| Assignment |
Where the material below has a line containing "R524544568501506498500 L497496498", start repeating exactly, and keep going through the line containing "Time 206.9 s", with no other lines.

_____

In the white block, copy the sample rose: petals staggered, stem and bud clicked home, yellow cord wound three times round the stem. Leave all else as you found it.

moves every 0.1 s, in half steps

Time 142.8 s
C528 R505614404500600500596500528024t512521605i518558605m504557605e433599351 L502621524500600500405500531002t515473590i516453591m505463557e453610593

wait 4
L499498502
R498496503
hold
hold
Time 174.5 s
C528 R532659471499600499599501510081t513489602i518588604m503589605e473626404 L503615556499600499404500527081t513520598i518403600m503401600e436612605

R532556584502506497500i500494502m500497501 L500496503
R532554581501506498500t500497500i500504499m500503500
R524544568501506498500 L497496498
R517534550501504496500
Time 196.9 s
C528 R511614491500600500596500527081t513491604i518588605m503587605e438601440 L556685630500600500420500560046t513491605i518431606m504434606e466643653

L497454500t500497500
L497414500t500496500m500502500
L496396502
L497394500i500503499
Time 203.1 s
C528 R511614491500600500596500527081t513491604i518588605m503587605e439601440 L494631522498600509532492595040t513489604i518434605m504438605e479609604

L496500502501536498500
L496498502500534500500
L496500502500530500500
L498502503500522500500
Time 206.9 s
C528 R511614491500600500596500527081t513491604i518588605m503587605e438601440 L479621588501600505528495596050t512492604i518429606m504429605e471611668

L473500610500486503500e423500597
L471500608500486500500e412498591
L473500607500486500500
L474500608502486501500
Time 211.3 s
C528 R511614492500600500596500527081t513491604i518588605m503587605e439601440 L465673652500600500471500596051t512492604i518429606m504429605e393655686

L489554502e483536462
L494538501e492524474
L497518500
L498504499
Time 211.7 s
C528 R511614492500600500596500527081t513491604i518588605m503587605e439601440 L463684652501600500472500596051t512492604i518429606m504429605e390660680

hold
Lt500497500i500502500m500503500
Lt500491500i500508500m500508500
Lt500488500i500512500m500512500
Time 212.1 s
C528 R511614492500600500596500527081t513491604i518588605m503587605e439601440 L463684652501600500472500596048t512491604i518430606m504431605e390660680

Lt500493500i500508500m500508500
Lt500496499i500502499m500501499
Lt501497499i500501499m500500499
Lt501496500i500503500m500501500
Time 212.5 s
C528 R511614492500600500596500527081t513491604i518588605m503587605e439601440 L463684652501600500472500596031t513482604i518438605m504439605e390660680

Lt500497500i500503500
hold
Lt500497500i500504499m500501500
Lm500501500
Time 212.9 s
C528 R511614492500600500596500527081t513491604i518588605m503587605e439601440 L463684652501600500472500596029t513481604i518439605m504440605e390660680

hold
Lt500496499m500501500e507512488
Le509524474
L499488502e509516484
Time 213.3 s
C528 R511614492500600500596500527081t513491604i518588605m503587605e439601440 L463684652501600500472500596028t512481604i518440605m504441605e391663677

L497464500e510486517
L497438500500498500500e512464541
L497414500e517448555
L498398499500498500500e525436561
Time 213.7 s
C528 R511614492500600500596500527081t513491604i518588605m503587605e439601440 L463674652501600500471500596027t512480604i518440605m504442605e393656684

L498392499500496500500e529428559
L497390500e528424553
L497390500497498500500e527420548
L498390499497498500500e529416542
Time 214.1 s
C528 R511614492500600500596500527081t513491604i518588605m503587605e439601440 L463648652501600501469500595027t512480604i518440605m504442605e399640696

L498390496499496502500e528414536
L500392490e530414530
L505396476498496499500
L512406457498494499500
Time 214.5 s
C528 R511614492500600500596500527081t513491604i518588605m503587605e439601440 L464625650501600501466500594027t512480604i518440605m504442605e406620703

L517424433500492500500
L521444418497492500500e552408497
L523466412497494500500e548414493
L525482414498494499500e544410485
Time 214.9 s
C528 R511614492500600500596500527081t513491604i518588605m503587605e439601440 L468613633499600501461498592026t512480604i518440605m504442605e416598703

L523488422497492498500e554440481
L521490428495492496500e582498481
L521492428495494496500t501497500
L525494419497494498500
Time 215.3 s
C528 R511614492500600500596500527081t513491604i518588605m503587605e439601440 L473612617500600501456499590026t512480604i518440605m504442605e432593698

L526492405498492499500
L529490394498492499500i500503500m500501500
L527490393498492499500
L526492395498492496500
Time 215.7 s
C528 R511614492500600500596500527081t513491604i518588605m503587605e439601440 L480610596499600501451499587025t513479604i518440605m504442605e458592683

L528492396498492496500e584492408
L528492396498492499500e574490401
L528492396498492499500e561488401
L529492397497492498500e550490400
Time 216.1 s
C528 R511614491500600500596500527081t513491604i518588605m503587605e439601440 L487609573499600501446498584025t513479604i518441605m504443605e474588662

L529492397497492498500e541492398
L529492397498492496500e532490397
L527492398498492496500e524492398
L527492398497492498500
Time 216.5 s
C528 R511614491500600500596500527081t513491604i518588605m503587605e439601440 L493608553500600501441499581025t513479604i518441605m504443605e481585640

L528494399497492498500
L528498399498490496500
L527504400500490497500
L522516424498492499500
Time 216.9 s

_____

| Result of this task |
R524544568501506498500 L497496498
R517534550501504496500
Time 196.9 s
C528 R511614491500600500596500527081t513491604i518588605m503587605e438601440 L556685630500600500420500560046t513491605i518431606m504434606e466643653

L497454500t500497500
L497414500t500496500m500502500
L496396502
L497394500i500503499
Time 203.1 s
C528 R511614491500600500596500527081t513491604i518588605m503587605e439601440 L494631522498600509532492595040t513489604i518434605m504438605e479609604

L496500502501536498500
L496498502500534500500
L496500502500530500500
L498502503500522500500
Time 206.9 s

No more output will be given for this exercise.